LangGraph, CrewAI, Google ADK, AutoGen, KAgent

TL;DR#

Agentic frameworks like LangGraph, CrewAI, Google ADK, and AutoGen provide abstractions for building AI agents — tool definitions, multi-agent orchestration, memory, streaming, and human-in-the-loop. They run as in-process Python applications where agents, tools, and state live in a single runtime. Fast to prototype, but difficult to scale, isolate, and operate independently.

Asya takes a fundamentally different approach. Each agent runs as an independent Kubernetes pod communicating through message queues. There is no central orchestrator — every message carries its own route. Each agent scales independently (including to zero), crashes without affecting others, and can be deployed, upgraded, and owned by separate teams. The trade-off is that Asya requires Kubernetes and a message broker, making it heavier for simple prototypes.

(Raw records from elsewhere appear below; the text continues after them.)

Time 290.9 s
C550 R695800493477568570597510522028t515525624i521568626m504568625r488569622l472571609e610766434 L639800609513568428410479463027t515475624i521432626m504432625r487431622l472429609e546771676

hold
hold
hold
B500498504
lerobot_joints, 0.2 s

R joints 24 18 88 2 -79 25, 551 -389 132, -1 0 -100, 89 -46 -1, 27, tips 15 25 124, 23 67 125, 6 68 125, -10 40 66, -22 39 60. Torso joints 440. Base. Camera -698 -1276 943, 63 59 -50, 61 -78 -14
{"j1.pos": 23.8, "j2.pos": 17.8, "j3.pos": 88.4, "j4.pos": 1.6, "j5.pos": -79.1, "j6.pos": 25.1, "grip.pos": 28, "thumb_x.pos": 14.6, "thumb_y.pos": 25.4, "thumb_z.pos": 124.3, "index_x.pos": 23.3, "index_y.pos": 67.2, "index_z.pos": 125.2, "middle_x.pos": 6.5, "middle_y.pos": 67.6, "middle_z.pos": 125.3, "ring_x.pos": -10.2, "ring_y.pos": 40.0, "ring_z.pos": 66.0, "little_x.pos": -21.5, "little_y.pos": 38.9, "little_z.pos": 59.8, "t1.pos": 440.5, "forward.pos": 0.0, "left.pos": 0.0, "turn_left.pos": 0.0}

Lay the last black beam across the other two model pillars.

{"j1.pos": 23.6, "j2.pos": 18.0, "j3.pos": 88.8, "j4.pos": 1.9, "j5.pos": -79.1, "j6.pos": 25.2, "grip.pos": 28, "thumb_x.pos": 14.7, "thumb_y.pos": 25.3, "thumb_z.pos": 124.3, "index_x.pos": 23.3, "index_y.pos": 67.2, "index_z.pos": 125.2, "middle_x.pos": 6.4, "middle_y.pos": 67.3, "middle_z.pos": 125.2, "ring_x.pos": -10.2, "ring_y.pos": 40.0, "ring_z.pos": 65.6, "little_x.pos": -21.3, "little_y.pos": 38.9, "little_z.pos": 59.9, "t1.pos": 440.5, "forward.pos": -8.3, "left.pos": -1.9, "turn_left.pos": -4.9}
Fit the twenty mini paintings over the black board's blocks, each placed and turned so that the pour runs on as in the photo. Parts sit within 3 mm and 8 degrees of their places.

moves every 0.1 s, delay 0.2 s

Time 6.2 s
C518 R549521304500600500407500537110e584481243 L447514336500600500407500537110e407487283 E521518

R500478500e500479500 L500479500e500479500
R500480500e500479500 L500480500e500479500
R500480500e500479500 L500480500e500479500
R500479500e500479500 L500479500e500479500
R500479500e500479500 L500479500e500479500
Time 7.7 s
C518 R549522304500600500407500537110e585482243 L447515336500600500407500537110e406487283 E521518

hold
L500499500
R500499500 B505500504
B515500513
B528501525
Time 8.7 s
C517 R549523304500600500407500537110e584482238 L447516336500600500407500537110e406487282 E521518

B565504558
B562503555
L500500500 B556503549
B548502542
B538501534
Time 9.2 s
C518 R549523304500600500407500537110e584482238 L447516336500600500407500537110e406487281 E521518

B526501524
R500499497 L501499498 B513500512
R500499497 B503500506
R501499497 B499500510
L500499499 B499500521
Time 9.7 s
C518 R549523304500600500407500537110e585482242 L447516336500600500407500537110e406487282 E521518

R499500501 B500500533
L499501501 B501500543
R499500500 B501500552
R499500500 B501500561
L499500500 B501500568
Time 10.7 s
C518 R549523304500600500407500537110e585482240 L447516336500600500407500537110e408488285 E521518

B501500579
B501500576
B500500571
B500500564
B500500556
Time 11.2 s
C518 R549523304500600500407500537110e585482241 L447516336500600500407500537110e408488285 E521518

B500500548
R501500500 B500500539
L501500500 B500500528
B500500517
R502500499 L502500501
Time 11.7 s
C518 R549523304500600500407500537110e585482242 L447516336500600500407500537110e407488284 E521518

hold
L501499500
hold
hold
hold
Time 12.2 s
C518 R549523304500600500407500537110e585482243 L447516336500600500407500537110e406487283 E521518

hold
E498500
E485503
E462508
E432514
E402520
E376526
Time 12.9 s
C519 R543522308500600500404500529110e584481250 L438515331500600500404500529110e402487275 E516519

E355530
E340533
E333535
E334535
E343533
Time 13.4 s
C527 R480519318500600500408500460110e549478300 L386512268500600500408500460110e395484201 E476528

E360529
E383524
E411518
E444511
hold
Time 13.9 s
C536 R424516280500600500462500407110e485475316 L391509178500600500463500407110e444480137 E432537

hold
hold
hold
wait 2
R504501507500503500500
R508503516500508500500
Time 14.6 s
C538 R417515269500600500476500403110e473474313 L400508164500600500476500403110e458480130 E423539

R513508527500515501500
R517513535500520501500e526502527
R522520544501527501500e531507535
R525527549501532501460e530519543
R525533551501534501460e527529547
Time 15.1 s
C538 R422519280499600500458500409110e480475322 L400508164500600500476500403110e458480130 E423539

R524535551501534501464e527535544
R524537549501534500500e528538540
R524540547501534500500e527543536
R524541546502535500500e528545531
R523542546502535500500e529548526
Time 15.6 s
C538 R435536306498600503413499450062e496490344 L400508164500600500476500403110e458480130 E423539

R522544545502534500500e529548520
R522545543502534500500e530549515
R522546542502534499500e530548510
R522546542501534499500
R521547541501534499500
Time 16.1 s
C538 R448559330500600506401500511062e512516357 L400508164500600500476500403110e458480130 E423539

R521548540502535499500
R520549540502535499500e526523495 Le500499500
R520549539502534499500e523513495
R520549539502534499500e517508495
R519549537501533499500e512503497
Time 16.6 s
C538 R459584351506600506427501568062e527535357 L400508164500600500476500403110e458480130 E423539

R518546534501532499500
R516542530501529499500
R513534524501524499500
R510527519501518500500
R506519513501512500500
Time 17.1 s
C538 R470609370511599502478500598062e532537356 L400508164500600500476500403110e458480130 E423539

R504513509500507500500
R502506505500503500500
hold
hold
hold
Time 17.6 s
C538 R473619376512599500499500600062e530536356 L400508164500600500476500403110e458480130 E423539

The two approaches are complementary. An agent built with LangGraph or CrewAI can run inside an Asya actor — the framework handles in-process tool orchestration while Asya handles distributed execution, scaling, and fault tolerance.

Comparison Table#

Dimension 🎭 Asya LangGraph CrewAI Google ADK AutoGen KAgent
Maturity 🟡 Alpha 🟢 GA 🟢 GA 🟡 Beta 🟢 GA 🟡 CNCF Sandbox
Execution model Distributed actors via message queues In-process state graph In-process task pipeline In-process agent tree In-process pub/sub agents K8s-native agent pods
Language Python handlers, Go infra Python Python Python, TS, Go, Java Python Go, Python
Scaling Per-actor via KEDA (0-N pods) Single process Single process Single process (Vertex AI for hosting) Single process (gRPC distributed optional) K8s HPA per agent
Scale to zero 🟢 KEDA-driven per actor 🔴 🔴 🟡 Vertex AI only (vendor-locked) 🔴 🟡 Possible via KEDA add-on
Failure isolation 🟢 Per actor (queue buffers on crash) 🔴 Whole graph fails 🔴 Whole crew fails 🔴 Whole agent tree fails 🟡 Per agent (distributed runtime) 🟢 Per pod
Handler lock-in 🟢 None — plain dict -> dict 🔴 LangChain @tool + TypedDict state 🔴 @tool decorator + Pydantic models 🟡 Plain functions, but Gemini-oriented 🔴 AssistantAgent classes + FunctionTool 🟡 CRD-defined, early API
State management Payload enrichment + state proxy (S3/Redis) TypedDict with Annotated reducers + checkpointers Flow state (Pydantic) + ChromaDB/SQLite Session state dict with prefix scoping (app:, user:, temp:) Chat history + ListMemory/ChromaDB/Redis CRD-defined state
Streaming FLY events via SSE (distributed) 🟢 5 modes: values, updates, messages, events, custom writer Event bus with BaseEventListener Async generator events (_run_async_impl) run_stream() with typed events 🔴 Not yet
Human-in-the-loop 🟢 Pause/resume via S3 checkpoint (x-pause/x-resume) 🟢 interrupt() with checkpointer 🔴 Manual (no built-in) 🟡 Transfer to human agent 🟡 Manual or handoff-based 🔴 Not yet
Dynamic routing 🟢 Actors rewrite route.next at runtime 🟢 Conditional edges 🟢 @router decorator 🟢 Sub-agent delegation 🟢 Handoffs + Swarm teams 🟡 Static graph
Multi-agent patterns Sequential, fan-out/fan-in via Flow DSL Supervisor, subgraphs Sequential, hierarchical crews SequentialAgent, ParallelAgent, LoopAgent RoundRobin, Selector, Swarm, MagenticOne Multi-agent graph
K8s native 🟢 CRD + Crossplane + KEDA 🔴 🔴 🔴 (Vertex AI is GCP-native) 🔴 🟢 CRD-based
Transport SQS, RabbitMQ, GCP Pub/Sub In-memory (or LangGraph Platform) In-memory In-memory (or Vertex AI) In-memory (or gRPC distributed) gRPC / in-cluster
Protocol support 🟢 A2A + MCP gateway 🔴 🔴 🟡 A2A support planned 🔴 🟡 A2A planned

Key Differences#

In-process vs distributed execution. Every framework above (except KAgent) runs agents in a single process. Asya decomposes agents into separate pods connected by queues. This enables per-agent scaling, fault isolation, and independent deployment, but adds latency (queue hop per step) and operational complexity (requires K8s + message broker).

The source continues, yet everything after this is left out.